Jane Doe by Converge. 8:58 it all goes a bit epic.
These Arms are Snakes - Cavity Carousel. 3:12 it all goes a bit epic as well. I have a thing for post-rock-ish outros bolted onto otherwise normal songs.
Botch - Man the Ramparts. Screaming, loud guitars, rarh!! Oh wait it's turned into a weird piece of ambient chant music.


The Boo Radleys were good at this sort of thing, weren't they?
Martin, Doom! It's Seven O'Clock.
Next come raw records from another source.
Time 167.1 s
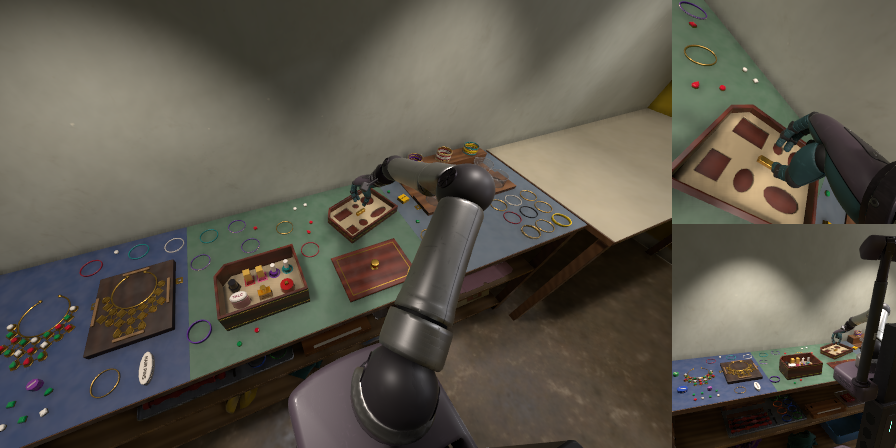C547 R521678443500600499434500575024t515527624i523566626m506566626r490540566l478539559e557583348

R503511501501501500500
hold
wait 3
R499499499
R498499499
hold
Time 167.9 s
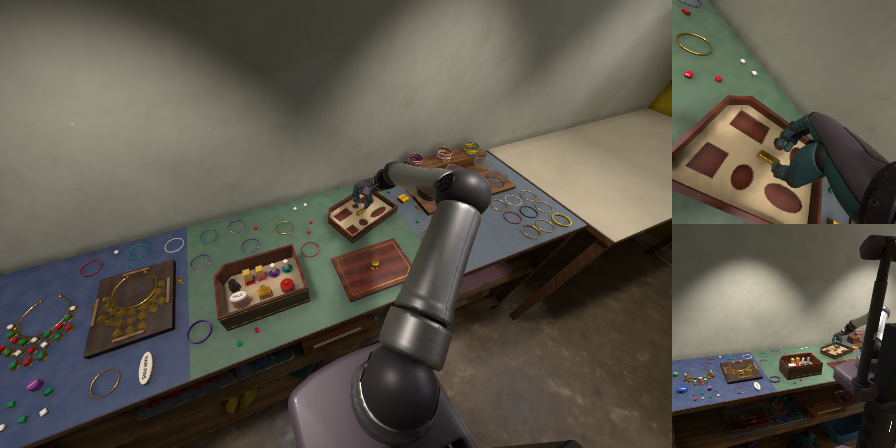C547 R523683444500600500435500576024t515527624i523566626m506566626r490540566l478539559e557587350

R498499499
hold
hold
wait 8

All very mellow, and then at 4:08 it goes all searching and wistful, building up into a huge crescendo.
Wilder starts out as one of those lovely piano ballads they were so good at, a typical album closer, but halfway through it goes into a more psychedelic, bass-led section at odds with the melancholic opening.
The chirpy Bullfrog Green starts all flutey and stuff, before slowing the tempo and going into woozy vocal harmonies for the outro section.
And of course the full nine minute Music for Astronauts version of Wake Up Boo!, with its entirely unrelated six minute breakbeat coda.


There's also stuff like One Last Hurrah, Atlantic, Monuments for a Dead Century Four Saints, but they're more 'five songs smushed into one' rather than having distinct outros.

McFlymo

Quote from: idunnosomename on November 13, 2019, 08:47:38 PM
war pigs is great (though it brings back the verse after the mid break of course)

Aye, but that's before the whole big outro chunk, that has one long descending riff, then another riff that Iommi solos over.

Also, another Beatles one:

Ticket To Ride, the "My baby don't care..." section.

boki


NoSleep

Tim Hodgkinson's "post-punk" band, The Work, did this at least a couple of times to great effect:

Houdini

I Hate America


Petey Pate

Quote from: kngen on November 07, 2019, 03:44:42 PM
I always liked how Timbaland and Missy Elliott would tag on 30 seconds or so of what sounded like a completely different (and better) song at the end of her singles, like the end of One Minute Man: https://youtu.be/XayUCLgxS5c?t=210

They did the same at the end of Get Ur Freak On, but that whole song's great ... so he tacks that on at the end of Ugly by Bubba Sparxxx: https://youtu.be/Trd49Da0gf0?t=204 - bold move given that it's a much better song that Ugly sounds suspiciously close to in structure.

I wouldn't be surprised if this idea was inspired by Pete Rock. More or less everything that he has produced has an intro and/or outro that's unrelated to the rest of the track.

buzby

The JAMs It's Grim Up North segues into a grandiose synth-orchestral version of Jerusalem for an extended outro.